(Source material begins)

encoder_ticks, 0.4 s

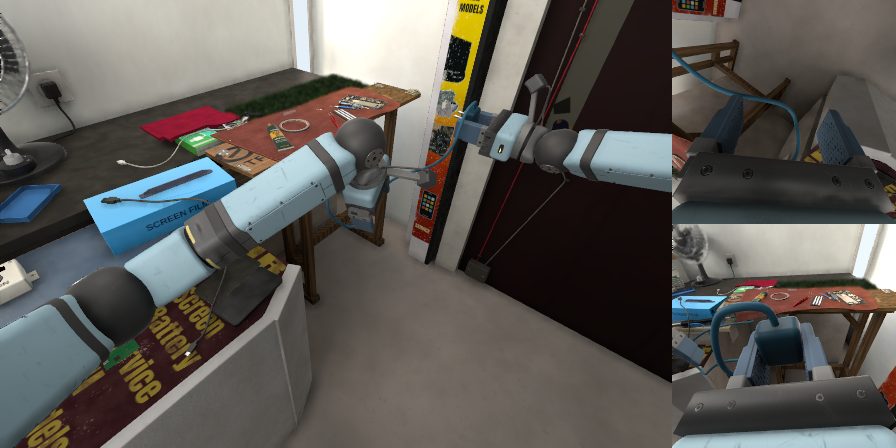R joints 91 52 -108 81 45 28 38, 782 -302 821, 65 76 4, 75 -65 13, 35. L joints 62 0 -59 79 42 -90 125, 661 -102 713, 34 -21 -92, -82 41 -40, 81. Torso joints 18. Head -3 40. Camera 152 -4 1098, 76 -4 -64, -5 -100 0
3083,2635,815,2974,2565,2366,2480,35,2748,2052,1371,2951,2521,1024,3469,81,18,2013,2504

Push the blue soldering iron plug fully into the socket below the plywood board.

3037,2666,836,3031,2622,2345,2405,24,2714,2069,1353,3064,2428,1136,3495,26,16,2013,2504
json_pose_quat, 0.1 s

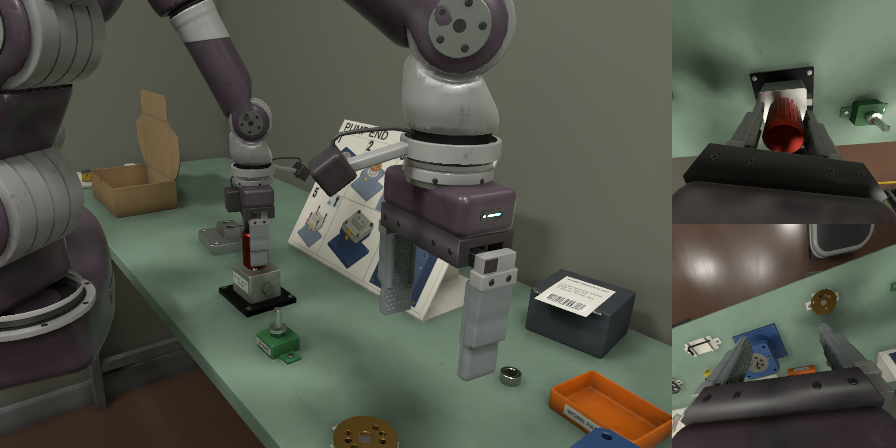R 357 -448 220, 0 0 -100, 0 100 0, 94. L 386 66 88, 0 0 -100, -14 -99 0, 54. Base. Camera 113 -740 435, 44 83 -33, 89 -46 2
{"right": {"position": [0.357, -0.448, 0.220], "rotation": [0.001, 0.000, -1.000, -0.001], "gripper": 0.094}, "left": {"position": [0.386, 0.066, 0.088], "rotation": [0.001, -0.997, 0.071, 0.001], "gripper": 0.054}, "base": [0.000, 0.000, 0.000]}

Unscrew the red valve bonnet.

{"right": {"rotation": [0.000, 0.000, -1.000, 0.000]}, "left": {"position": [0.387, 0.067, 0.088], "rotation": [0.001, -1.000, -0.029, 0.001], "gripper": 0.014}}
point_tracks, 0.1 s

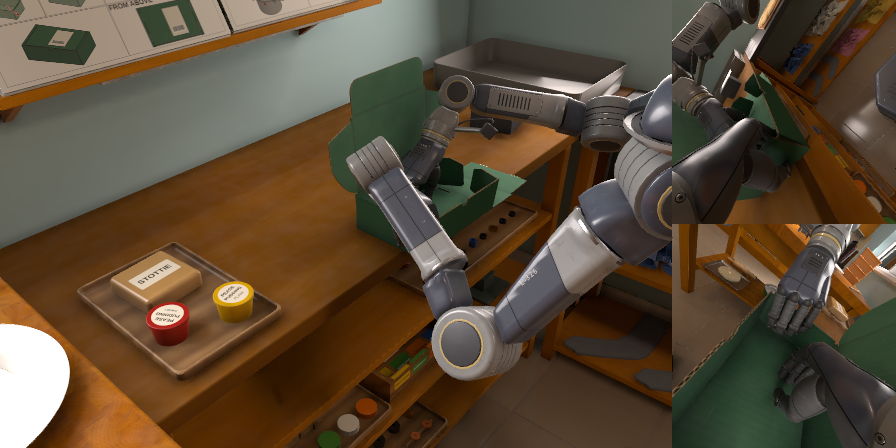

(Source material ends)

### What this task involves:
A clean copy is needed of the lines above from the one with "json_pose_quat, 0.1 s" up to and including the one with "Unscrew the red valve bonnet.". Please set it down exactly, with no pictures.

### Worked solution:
json_pose_quat, 0.1 s

R 357 -448 220, 0 0 -100, 0 100 0, 94. L 386 66 88, 0 0 -100, -14 -99 0, 54. Base. Camera 113 -740 435, 44 83 -33, 89 -46 2
{"right": {"position": [0.357, -0.448, 0.220], "rotation": [0.001, 0.000, -1.000, -0.001], "gripper": 0.094}, "left": {"position": [0.386, 0.066, 0.088], "rotation": [0.001, -0.997, 0.071, 0.001], "gripper": 0.054}, "base": [0.000, 0.000, 0.000]}

Unscrew the red valve bonnet.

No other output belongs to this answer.